Jill Milan
- Company type: Private Company
- Founded: 2011
- Headquarters: Redwood City, California, United States
- Key people: Jill Fraser, Founder and CEO
- Products: Apparel, Accessories
- Website: JillMilan.com

= Jill Milan =

American fashion brand

Jill Milan is an American fashion brand that specializes in animal-friendly fashion accessories, the majority of which are produced in Italy. The brand has been carried to red carpet events by a number of high-profile Hollywood celebrities.

==History==
Founder Jill Fraser, who has been vegan for decades and does not wear any clothing made with animal-derived materials such as leather, fur, wool and silk, conceived the company when she was unable to find luxury-quality handbags that were not made of animal-derived materials.

Fraser's prior experience includes serving as Chief Marketing Officer for a venture-backed online ad network serving the luxury space. She also founded and served as President of soft drink company Virgil's Root Beer. Fraser holds bachelor's and master's degrees from the University of Oxford and is a member of Mensa International. She founded Jill Milan with partner Milan Lazich, who had been part of management teams which took two Silicon Valley software companies public via IPOs on Nasdaq, most recently as a vice president at Magma Design Automation.

==Products==
Jill Milan launched the brand in 2011 with a line of handbags. Items include:
- Art Deco Clutch, a stainless steel bag carried by celebrities including Anne Hathaway, Jennifer Lawrence and Eva Longoria.
- 450 Sutter, a cylindrical stainless steel clutch. It was carried by Downton Abbey actress Joanne Froggatt to a Golden Globe party.
In August 2015, the company announced it would introduce a line of vegan coats and jackets designed in collaboration with celebrity stylist Laura Spinella.

==Celebrities==
The brand has been carried to red carpet events by a number of high-profile Hollywood celebrities. Actresses who have carried Jill Milan bags include:
- Anne Hathaway: The Academy Award winner has carried Jill Milan to a number of premieres and other events, including Les Miserables premieres.
- Rashida Jones: The Office actress carried Jill Milan to the Golden Globe Awards.
- Jennifer Lawrence: Academy Award winner carried Jill Milan to multiple events, including the 13th Annual AFI Awards Luncheon.
- Eva Longoria: Carried Jill Milan to multiple events, including the Desperate Housewives closing party.
- Hailee Steinfeld: The Academy Award-nominated actress carried Jill Milan to multiple events, including the MTV Video Music Awards.
- Kerry Washington: The star of television's Scandal carried Jill Milan to the premiere of her film Django Unchained.

==In fashion media==
W Magazine’s "Most Wanted" feature has included Jill Milan's Art Deco Clutch, Holland Park Clutch, and Octagon Clutch.

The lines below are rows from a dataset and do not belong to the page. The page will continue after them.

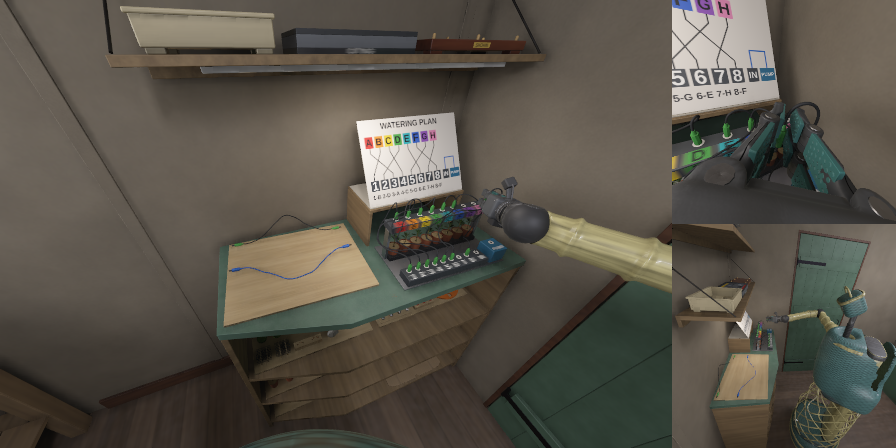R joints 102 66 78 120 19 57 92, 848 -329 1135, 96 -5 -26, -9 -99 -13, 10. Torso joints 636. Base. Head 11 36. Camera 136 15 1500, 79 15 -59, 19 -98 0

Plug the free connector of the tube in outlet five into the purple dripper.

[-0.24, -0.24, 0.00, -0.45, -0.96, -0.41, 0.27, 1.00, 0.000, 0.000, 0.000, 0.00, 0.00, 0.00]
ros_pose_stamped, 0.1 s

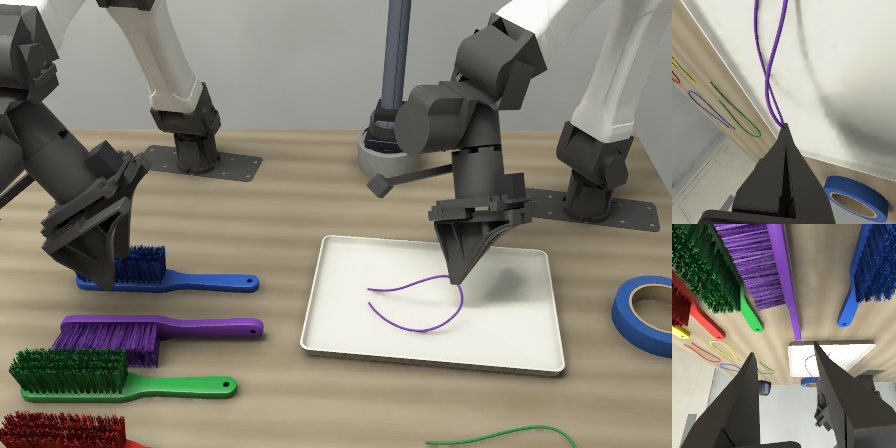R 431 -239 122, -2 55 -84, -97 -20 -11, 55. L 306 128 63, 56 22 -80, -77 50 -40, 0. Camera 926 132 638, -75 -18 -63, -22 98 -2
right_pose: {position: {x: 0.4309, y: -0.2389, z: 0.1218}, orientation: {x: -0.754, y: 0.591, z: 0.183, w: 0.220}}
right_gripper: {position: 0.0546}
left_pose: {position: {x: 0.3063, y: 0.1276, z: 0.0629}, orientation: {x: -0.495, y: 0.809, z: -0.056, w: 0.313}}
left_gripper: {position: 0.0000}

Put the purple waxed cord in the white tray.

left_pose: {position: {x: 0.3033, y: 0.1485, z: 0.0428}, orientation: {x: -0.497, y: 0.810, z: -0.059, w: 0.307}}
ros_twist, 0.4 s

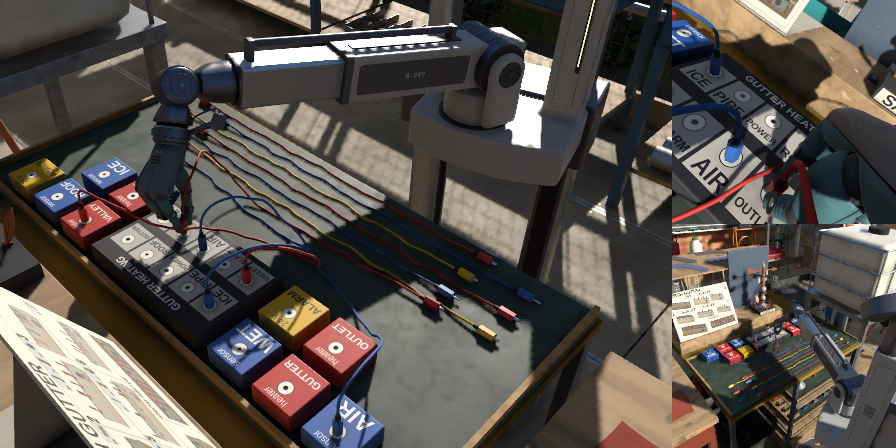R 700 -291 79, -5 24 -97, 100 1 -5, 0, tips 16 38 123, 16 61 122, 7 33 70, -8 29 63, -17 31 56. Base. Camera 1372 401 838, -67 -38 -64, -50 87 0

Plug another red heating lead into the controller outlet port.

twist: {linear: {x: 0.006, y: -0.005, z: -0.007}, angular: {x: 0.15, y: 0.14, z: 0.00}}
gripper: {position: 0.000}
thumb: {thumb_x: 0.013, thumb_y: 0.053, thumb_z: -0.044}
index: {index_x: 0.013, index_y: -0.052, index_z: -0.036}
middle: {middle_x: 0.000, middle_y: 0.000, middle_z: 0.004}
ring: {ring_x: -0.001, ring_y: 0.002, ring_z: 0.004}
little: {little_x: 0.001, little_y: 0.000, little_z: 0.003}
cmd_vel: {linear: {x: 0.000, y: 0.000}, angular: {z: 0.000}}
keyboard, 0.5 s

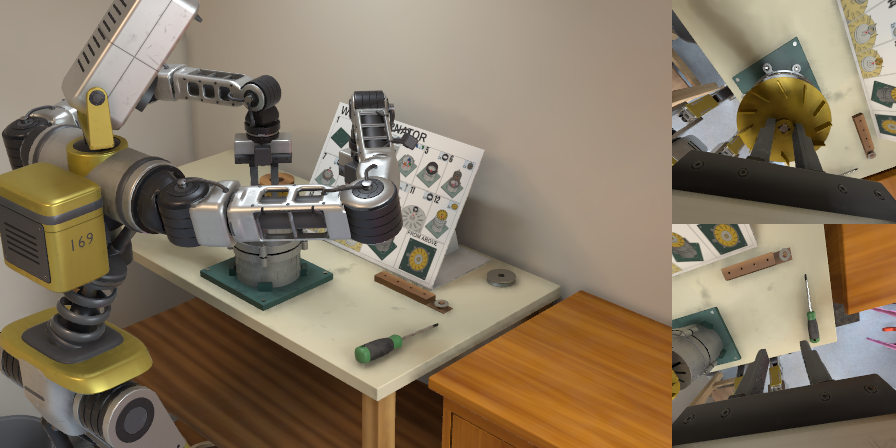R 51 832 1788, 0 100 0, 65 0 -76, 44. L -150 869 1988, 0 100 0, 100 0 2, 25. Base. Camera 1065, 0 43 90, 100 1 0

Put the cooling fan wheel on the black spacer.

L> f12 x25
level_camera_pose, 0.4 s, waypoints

The Zoe Report profiled Jill Milan's Newbury Street Portfolio, calling it "Ready to go from the office to cocktail hour in the city."

==In popular media==
On the television show Gossip Girl, Elizabeth Hurley’s Diana Payne character carried Jill Milan bags in multiple episodes in Season 5.

Jill Fraser is often interviewed on fashion, especially vegan fashion, including a discussion on The Marilu Henner Show with Marilu Henner.

==Philanthropy==
The company's support of non-profit organizations that work on behalf of animal welfare includes sponsorship of the Genesis Awards, a production of The Humane Society of the United States to honor members of the media and entertainment industries for works promoting animal welfare.
Jill Milan also dedicates a portion of sales from certain products to Southern California Thoroughbred Rescue, an all-volunteer charity which rescues thoroughbred horses from slaughter, neglect and abuse.